The Arrow R package has been written so that the underlying Arrow Table-like objects can be manipulated using the dplyr API, which allows you to use dplyr verbs.
For example, here’s a short pipeline of data manipulation which uses dplyr exclusively:
library(dplyr)
%>%
starwars filter(species == "Human") %>%
mutate(height_ft = height/30.48) %>%
select(name, height_ft)
## # A tibble: 35 × 2
## name height_ft
## <chr> <dbl>
## 1 Luke Skywalker 5.64
## 2 Darth Vader 6.63
## 3 Leia Organa 4.92
## 4 Owen Lars 5.84
## 5 Beru Whitesun lars 5.41
## 6 Biggs Darklighter 6.00
## 7 Obi-Wan Kenobi 5.97
## 8 Anakin Skywalker 6.17
## 9 Wilhuff Tarkin 5.91
## 10 Han Solo 5.91
## # ℹ 25 more rows
And the same results as using Arrow with dplyr syntax:
arrow_table(starwars) %>%
filter(species == "Human") %>%
mutate(height_ft = height/30.48) %>%
select(name, height_ft) %>%
collect()
## # A tibble: 35 × 2
## name height_ft
## <chr> <dbl>
## 1 Luke Skywalker 5.64
## 2 Darth Vader 6.63
## 3 Leia Organa 4.92
## 4 Owen Lars 5.84
## 5 Beru Whitesun lars 5.41
## 6 Biggs Darklighter 6.00
## 7 Obi-Wan Kenobi 5.97
## 8 Anakin Skywalker 6.17
## 9 Wilhuff Tarkin 5.91
## 10 Han Solo 5.91
## # ℹ 25 more rows
You’ll notice we’ve used collect()
in the Arrow pipeline above. That’s because
one of the ways in which Arrow is efficient is that it works out the instructions
for the calculations it needs to perform (expressions) and only runs them
using Arrow once you actually pull the data into your R session. This means
instead of doing lots of separate operations, it does them all at once in a
more optimised way. This is called lazy evaluation.

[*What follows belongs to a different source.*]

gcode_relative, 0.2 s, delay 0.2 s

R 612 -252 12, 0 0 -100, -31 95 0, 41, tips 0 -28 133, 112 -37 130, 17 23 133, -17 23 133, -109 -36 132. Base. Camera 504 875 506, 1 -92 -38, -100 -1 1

It also means that you are able to manipulate data that is larger than you can fit into memory on the machine you’re running your code on, if you only pull data into R when you have selected the desired subset, or when using functions which can operate on chunks of data.
You can also have data which is split across multiple files. For example, you
might have files which are stored in multiple Parquet or Feather files,
partitioned across different directories. You can open partitioned or multi-file datasets
using open_dataset()
as discussed in a previous chapter, and then manipulate
this data using Arrow before even reading any of the data into R.
7.2 Use dplyr verbs in Arrow
You want to use a dplyr verb in Arrow.
7.2.1 Solution
library(dplyr)
arrow_table(starwars) %>%
filter(species == "Human", homeworld == "Tatooine") %>%
collect()
## # A tibble: 8 × 14
## name height mass hair_color skin_color eye_color birth_year sex gender
## <chr> <int> <dbl> <chr> <chr> <chr> <dbl> <chr> <chr>
## 1 Luke Sky… 172 77 blond fair blue 19 male mascu…
## 2 Darth Va… 202 136 none white yellow 41.9 male mascu…
## 3 Owen Lars 178 120 brown, gr… light blue 52 male mascu…
## 4 Beru Whi… 165 75 brown light blue 47 fema… femin…
## 5 Biggs Da… 183 84 black light brown 24 male mascu…
## 6 Anakin S… 188 84 blond fair blue 41.9 male mascu…
## 7 Shmi Sky… 163 NA black fair brown 72 fema… femin…
## 8 Cliegg L… 183 NA brown fair blue 82 male mascu…
## # ℹ 5 more variables: homeworld <chr>, species <chr>, films <list<character>>,
## # vehicles <list<character>>, starships <list<character>>
7.2.3 See also
You can find examples of the various dplyr verbs in “Introduction to dplyr” -
run vignette("dplyr", package = "dplyr")
or view on
the pkgdown site.
You can see more information about using arrow_table()
to create Arrow Tables
and collect()
to view them as R data frames in Creating Arrow Objects.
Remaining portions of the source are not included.